Omid KardanAndrew J StierElliot A LaydenKyoung Whan ChoeMuxuan LyuXihan ZhangSian L BeilockMonica D RosenbergMarc G Berman
Published in: Network neuroscience (Cambridge, Mass.) (2023)
Although practicing a task generally benefits later performance on that same task, there are individual differences in practice effects. One avenue to model such differences comes from research showing that brain networks extract functional advantages from operating in the vicinity of criticality, a state in which brain network activity is more scale-free. We hypothesized that higher scale-free signal from fMRI data, measured with the Hurst exponent ( H ), indicates closer proximity to critical states. We tested whether individuals with higher H during repeated task performance would show greater practice effects. In Study 1, participants performed a dual-n-back task (DNB) twice during MRI ( n = 56). In Study 2, we used two runs of n-back task (NBK) data from the Human Connectome Project sample ( n = 599).

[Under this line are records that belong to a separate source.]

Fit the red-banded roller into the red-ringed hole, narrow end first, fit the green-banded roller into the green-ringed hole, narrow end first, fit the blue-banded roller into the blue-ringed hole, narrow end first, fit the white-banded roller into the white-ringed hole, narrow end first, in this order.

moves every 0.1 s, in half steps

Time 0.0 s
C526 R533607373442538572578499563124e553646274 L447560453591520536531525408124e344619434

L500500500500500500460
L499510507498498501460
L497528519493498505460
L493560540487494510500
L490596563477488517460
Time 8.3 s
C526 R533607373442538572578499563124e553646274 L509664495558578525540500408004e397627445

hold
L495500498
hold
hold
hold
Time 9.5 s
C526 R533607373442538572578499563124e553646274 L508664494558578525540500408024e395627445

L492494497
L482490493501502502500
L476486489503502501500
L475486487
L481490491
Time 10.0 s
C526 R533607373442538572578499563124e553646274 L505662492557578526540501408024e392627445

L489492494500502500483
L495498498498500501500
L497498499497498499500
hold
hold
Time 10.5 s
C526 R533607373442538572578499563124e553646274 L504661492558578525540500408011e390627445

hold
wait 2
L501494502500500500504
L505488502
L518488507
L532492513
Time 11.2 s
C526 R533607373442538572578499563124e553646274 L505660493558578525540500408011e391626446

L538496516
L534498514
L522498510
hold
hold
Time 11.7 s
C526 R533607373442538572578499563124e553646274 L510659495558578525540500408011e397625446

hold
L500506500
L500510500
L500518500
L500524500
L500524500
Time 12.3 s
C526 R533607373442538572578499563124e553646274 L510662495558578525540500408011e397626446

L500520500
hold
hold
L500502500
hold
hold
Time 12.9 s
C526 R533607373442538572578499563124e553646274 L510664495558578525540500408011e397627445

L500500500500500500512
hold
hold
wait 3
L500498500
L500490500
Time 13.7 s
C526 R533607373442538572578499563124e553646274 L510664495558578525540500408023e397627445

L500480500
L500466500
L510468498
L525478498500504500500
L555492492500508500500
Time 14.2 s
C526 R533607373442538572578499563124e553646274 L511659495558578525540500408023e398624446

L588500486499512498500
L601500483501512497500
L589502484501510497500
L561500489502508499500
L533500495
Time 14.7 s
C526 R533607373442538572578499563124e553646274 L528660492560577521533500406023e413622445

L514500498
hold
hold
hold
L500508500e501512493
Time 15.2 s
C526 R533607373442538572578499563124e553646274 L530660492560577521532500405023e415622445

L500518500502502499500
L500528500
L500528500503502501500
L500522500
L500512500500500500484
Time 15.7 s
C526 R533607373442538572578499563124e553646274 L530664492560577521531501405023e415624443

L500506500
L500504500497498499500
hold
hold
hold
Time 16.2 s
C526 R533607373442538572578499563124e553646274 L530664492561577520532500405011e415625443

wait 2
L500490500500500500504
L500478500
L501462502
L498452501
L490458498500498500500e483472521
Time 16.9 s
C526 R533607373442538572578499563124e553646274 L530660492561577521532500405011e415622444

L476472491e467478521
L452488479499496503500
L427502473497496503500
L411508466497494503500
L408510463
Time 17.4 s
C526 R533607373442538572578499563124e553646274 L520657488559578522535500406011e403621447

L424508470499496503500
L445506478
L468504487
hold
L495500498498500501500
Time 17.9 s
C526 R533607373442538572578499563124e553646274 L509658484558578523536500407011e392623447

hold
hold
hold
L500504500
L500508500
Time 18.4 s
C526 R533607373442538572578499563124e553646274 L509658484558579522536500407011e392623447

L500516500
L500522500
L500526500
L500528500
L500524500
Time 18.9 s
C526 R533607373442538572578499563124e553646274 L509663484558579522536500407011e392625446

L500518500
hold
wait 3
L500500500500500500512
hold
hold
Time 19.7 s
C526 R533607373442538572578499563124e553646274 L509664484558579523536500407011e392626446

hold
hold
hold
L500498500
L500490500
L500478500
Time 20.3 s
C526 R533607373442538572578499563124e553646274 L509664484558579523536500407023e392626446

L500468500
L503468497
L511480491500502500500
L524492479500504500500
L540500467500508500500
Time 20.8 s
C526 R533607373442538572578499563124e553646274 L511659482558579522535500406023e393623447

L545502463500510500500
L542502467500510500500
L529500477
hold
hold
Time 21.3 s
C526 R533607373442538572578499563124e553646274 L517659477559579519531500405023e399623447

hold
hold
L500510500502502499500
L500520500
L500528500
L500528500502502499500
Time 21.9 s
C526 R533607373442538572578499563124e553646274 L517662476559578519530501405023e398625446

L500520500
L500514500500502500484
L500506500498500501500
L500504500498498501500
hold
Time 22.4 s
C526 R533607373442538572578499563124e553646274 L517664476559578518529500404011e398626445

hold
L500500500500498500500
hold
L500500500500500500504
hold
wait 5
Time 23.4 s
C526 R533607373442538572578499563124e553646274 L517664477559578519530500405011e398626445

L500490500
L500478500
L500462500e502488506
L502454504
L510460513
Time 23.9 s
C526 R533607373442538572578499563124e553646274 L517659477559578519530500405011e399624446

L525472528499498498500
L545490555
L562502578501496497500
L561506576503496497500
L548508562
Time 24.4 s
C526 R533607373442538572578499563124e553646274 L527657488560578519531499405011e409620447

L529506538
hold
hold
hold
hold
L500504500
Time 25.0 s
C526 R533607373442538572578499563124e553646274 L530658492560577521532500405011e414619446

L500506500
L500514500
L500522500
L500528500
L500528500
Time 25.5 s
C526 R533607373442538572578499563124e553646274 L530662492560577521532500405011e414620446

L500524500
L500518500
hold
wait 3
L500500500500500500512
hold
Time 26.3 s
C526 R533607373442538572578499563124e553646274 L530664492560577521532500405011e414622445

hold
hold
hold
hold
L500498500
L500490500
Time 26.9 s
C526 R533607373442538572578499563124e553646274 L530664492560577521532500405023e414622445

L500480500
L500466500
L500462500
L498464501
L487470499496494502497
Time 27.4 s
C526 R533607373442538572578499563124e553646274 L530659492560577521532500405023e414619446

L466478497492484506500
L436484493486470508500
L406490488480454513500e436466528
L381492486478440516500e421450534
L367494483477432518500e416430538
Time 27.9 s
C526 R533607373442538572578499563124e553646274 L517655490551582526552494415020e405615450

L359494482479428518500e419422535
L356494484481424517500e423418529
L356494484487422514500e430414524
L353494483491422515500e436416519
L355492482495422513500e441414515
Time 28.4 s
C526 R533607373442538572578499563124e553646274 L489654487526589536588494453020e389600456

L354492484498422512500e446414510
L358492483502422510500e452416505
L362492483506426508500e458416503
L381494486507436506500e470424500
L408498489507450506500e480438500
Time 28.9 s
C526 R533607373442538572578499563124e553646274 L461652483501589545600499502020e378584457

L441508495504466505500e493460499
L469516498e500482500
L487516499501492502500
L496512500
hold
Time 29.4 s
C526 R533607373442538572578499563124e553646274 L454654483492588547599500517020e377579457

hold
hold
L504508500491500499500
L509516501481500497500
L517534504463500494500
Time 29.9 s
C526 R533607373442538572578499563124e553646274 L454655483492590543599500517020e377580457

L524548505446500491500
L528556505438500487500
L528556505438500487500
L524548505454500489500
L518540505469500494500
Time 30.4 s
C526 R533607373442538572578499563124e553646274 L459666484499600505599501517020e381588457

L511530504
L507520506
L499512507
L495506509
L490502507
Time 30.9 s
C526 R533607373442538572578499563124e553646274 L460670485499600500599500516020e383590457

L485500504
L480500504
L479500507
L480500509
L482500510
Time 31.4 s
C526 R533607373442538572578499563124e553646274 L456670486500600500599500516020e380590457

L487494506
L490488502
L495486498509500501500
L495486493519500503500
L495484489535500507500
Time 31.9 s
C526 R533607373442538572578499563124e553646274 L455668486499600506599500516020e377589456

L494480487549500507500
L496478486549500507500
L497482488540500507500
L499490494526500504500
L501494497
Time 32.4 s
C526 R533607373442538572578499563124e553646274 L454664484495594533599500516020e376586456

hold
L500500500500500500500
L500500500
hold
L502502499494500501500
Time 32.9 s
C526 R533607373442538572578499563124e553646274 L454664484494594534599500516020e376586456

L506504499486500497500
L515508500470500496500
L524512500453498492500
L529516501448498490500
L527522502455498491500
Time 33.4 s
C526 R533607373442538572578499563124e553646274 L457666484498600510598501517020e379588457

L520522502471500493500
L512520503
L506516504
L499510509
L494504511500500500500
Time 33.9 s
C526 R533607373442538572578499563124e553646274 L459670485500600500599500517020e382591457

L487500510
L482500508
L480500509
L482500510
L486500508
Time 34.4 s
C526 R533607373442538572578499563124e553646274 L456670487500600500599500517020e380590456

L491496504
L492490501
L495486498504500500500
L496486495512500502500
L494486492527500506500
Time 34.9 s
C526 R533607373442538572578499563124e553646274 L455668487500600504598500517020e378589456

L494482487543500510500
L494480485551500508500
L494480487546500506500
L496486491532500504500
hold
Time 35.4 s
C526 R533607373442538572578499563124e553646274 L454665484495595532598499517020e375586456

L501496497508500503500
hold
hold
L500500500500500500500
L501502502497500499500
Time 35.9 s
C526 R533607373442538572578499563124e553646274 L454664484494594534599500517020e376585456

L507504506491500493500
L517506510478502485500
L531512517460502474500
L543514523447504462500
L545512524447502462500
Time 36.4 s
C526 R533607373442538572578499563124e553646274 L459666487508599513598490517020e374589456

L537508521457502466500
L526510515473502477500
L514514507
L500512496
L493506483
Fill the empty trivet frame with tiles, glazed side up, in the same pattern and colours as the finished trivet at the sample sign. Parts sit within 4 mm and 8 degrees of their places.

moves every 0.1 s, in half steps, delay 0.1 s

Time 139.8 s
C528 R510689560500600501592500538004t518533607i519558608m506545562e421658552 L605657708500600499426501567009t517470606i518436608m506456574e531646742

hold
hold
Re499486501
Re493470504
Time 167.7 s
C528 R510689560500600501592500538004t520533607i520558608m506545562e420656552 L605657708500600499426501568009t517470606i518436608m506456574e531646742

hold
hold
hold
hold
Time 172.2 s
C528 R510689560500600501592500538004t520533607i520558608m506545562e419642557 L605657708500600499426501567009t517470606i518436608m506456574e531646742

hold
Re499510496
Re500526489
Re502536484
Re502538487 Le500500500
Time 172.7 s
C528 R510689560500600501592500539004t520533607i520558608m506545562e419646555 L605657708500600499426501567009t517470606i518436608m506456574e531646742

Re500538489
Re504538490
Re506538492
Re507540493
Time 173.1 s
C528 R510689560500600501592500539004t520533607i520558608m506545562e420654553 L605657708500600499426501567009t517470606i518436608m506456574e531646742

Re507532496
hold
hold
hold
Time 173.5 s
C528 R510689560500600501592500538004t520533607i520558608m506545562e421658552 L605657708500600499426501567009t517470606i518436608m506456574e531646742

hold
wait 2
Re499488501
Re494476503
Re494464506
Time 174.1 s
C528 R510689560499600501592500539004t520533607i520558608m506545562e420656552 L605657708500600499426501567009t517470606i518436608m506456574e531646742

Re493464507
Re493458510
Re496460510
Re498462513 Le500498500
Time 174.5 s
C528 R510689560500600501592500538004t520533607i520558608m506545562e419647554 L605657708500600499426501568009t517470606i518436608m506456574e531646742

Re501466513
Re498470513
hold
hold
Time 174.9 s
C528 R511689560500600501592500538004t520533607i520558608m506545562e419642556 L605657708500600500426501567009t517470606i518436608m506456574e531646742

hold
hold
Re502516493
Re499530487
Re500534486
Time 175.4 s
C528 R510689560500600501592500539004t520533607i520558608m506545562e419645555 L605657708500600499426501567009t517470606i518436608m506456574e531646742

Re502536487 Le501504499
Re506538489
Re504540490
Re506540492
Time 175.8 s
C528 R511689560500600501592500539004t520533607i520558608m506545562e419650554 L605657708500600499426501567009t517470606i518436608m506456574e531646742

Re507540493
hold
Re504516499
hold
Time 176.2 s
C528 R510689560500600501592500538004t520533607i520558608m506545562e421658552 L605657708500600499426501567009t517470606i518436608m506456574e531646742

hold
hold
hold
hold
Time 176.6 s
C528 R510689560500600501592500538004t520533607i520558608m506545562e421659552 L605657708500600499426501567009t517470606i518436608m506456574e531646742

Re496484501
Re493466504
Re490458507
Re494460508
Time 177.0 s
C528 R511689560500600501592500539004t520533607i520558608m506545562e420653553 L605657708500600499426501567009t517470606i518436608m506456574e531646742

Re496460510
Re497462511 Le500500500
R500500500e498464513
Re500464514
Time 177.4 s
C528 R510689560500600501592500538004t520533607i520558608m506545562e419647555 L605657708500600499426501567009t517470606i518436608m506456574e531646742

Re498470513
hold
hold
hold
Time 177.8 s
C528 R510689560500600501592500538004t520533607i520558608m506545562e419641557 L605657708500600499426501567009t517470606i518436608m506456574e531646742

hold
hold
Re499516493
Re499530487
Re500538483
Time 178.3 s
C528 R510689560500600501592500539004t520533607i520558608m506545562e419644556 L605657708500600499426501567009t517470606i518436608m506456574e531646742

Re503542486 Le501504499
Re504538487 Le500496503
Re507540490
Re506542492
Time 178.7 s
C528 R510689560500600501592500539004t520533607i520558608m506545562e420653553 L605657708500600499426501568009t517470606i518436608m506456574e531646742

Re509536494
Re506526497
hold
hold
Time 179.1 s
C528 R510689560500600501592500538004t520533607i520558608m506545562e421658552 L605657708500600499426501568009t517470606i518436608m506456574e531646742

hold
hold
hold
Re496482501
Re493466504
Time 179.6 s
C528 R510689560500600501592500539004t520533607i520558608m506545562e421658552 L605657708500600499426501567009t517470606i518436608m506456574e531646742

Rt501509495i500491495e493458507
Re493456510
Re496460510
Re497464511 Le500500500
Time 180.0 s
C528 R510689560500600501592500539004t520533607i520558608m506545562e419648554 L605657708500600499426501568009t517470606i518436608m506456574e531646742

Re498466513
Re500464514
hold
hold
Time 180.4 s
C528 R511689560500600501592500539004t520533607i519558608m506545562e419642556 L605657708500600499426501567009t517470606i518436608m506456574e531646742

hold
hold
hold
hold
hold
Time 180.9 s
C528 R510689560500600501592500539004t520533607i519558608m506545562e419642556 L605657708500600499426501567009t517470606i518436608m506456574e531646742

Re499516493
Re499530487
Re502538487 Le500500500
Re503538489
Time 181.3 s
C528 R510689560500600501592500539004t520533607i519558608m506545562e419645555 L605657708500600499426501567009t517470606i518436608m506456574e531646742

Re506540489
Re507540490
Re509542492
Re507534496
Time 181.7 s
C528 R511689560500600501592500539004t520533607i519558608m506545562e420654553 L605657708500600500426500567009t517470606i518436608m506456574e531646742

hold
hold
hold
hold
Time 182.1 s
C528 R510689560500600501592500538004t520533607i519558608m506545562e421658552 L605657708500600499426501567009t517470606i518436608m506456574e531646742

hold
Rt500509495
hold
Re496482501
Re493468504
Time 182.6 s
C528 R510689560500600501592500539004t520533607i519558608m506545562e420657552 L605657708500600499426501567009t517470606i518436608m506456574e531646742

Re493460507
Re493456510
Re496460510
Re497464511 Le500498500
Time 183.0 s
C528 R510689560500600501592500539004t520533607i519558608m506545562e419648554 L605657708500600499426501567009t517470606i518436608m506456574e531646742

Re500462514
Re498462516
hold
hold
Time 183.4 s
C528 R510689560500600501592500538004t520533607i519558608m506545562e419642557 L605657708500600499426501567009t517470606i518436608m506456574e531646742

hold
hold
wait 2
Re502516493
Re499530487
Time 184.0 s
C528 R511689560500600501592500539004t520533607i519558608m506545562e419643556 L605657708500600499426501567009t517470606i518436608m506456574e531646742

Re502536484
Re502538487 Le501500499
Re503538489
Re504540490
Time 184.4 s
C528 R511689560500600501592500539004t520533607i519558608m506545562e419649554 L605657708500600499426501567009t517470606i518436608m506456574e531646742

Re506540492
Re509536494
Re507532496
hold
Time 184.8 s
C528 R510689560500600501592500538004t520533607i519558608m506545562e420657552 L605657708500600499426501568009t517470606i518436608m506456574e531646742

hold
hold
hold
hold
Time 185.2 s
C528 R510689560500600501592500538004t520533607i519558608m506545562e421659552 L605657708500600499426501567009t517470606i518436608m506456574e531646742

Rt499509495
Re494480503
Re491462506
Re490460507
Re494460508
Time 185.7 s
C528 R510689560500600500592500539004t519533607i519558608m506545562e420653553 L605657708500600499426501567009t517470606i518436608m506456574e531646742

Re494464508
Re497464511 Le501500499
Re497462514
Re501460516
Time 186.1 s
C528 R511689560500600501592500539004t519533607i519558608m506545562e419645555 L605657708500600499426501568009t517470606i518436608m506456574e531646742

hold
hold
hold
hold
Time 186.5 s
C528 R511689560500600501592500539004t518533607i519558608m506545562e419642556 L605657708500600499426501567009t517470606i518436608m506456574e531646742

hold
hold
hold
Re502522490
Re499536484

In Study 3, participants performed a word completion task (CAST) across six runs ( n = 44). In all three studies, multivariate analysis was used to test whether higher H was related to greater practice-related performance improvement. Supporting our hypothesis, we found patterns of higher H that reliably correlated with greater performance improvement across participants in all three studies. However, the predictive brain regions were distinct, suggesting that the specific spatial H ↑ patterns are not task-general.